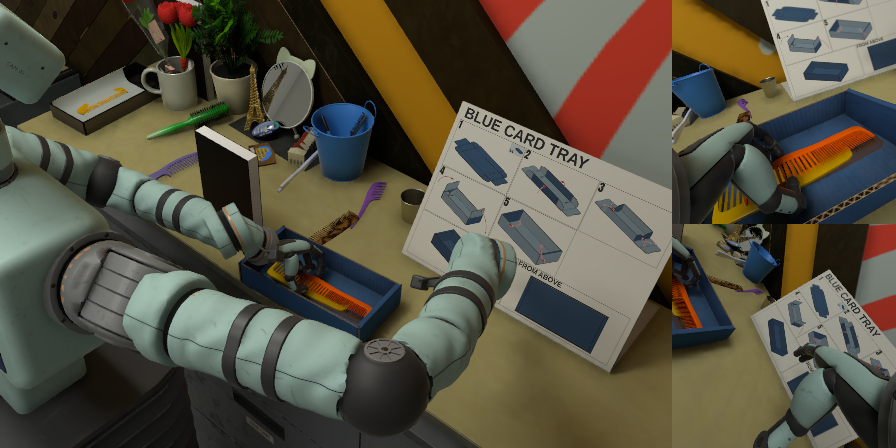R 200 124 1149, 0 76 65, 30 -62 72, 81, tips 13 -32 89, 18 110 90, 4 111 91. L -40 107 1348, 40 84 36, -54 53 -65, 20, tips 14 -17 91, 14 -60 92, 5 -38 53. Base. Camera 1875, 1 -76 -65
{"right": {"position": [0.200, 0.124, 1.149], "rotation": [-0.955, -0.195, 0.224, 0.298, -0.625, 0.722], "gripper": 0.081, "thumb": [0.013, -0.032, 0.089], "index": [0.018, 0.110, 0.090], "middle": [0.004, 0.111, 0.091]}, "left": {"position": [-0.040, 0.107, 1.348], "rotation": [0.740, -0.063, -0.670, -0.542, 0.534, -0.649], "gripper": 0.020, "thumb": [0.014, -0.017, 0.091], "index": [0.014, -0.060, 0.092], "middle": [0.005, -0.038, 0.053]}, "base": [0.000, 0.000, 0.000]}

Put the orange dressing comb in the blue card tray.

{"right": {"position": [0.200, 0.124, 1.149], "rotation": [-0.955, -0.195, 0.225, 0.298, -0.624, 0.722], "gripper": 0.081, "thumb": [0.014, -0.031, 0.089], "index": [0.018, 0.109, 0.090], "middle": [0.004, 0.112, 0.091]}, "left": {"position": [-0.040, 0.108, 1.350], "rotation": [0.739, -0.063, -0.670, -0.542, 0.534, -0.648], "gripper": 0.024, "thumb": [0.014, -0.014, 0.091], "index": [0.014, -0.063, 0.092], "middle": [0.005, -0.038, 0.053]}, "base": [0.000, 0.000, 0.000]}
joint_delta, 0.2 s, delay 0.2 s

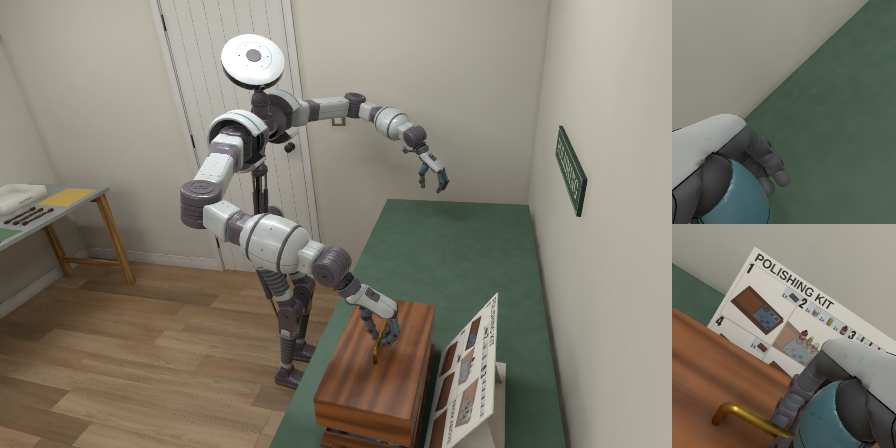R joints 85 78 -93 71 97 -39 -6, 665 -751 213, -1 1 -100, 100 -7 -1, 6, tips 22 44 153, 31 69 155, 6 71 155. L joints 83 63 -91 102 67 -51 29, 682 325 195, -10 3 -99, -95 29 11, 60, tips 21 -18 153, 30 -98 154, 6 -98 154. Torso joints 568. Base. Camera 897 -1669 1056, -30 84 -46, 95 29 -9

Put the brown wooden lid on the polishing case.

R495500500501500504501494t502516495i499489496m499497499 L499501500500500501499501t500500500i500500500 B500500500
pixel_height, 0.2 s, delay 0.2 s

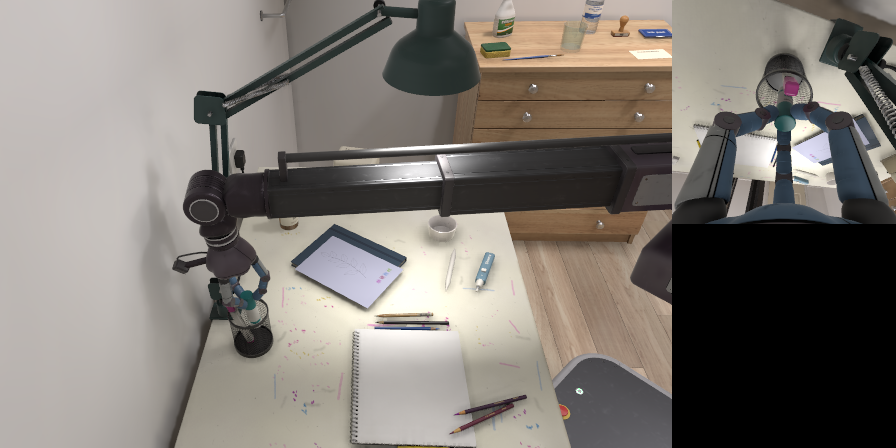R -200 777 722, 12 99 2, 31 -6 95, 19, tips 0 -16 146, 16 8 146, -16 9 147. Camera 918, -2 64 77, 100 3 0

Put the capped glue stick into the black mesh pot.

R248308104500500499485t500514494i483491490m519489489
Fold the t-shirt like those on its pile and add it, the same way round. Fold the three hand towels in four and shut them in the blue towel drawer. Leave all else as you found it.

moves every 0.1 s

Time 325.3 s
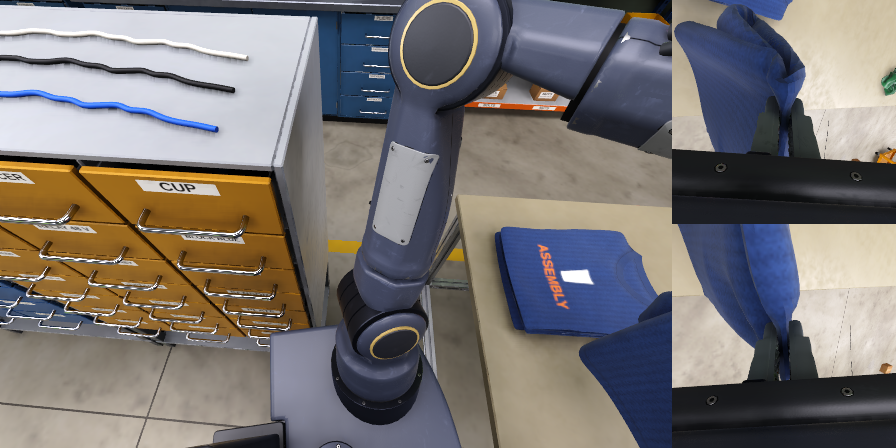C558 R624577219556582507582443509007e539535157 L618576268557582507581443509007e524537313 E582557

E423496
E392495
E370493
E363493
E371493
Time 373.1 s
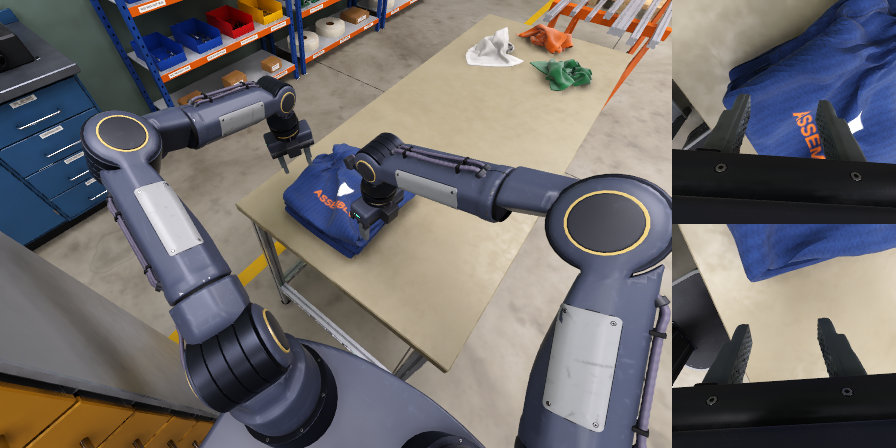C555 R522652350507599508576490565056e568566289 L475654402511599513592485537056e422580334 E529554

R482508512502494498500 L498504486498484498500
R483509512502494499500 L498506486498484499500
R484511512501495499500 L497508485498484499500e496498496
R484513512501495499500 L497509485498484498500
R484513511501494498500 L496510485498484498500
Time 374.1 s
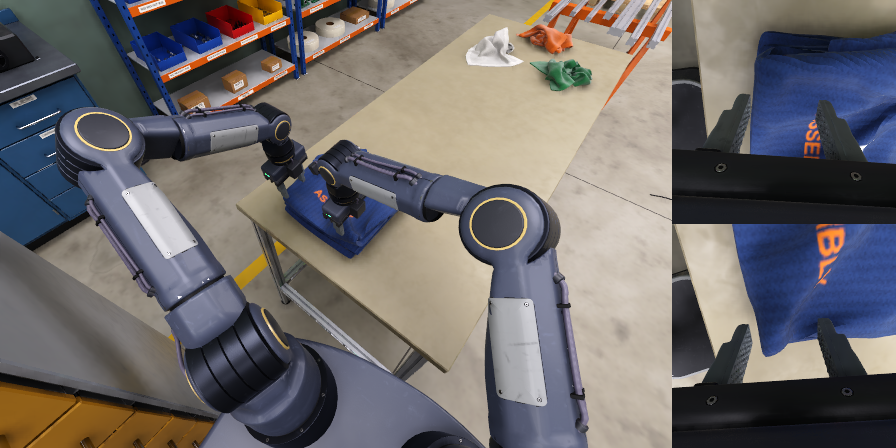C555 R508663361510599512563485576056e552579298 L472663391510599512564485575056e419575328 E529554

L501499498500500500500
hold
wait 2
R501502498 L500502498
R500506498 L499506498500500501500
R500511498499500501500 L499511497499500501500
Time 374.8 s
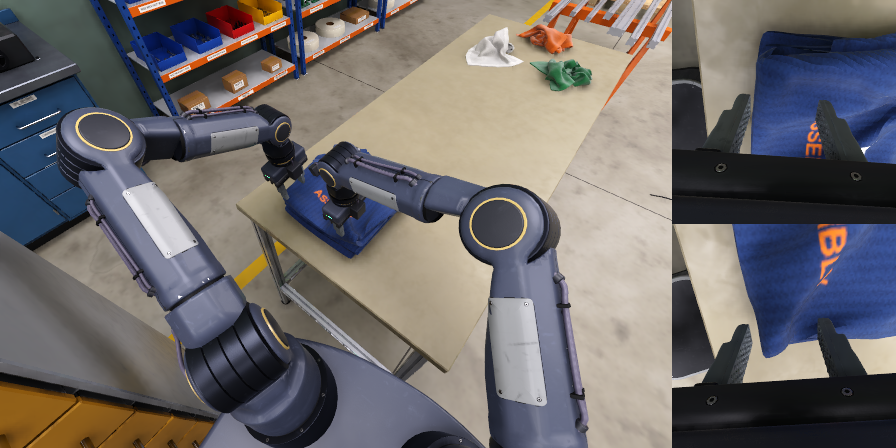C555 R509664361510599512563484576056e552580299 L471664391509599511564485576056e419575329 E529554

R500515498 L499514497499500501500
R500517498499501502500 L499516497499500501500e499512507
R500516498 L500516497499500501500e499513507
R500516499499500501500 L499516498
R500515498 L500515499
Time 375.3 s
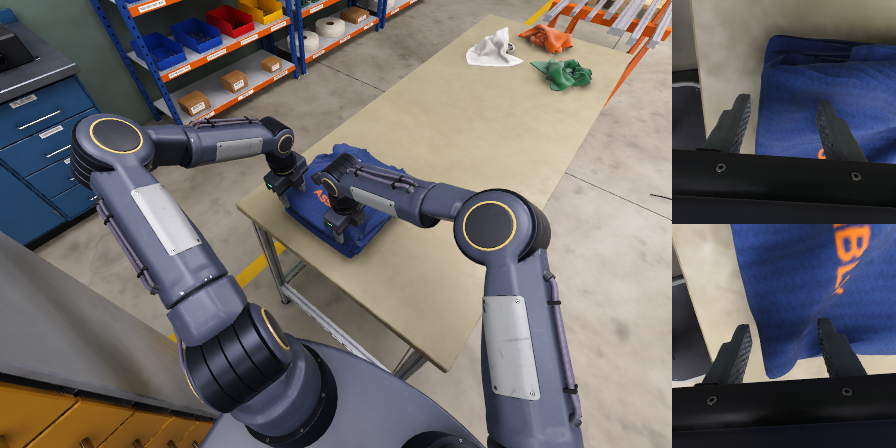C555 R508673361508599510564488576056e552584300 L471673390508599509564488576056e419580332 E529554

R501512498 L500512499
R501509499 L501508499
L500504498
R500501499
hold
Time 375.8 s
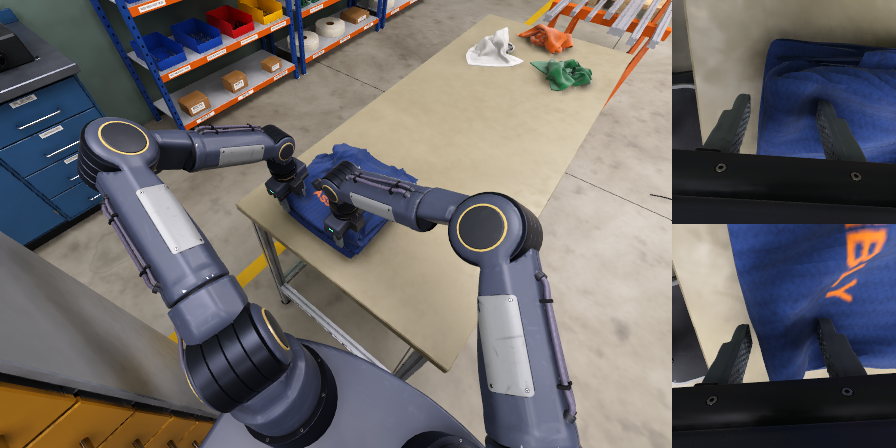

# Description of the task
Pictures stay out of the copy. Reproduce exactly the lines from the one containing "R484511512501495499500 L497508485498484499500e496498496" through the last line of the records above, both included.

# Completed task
R484511512501495499500 L497508485498484499500e496498496
R484513512501495499500 L497509485498484498500
R484513511501494498500 L496510485498484498500
Time 374.1 s
C555 R508663361510599512563485576056e552579298 L472663391510599512564485575056e419575328 E529554

L501499498500500500500
hold
wait 2
R501502498 L500502498
R500506498 L499506498500500501500
R500511498499500501500 L499511497499500501500
Time 374.8 s
C555 R509664361510599512563484576056e552580299 L471664391509599511564485576056e419575329 E529554

R500515498 L499514497499500501500
R500517498499501502500 L499516497499500501500e499512507
R500516498 L500516497499500501500e499513507
R500516499499500501500 L499516498
R500515498 L500515499
Time 375.3 s
C555 R508673361508599510564488576056e552584300 L471673390508599509564488576056e419580332 E529554

R501512498 L500512499
R501509499 L501508499
L500504498
R500501499
hold
Time 375.8 s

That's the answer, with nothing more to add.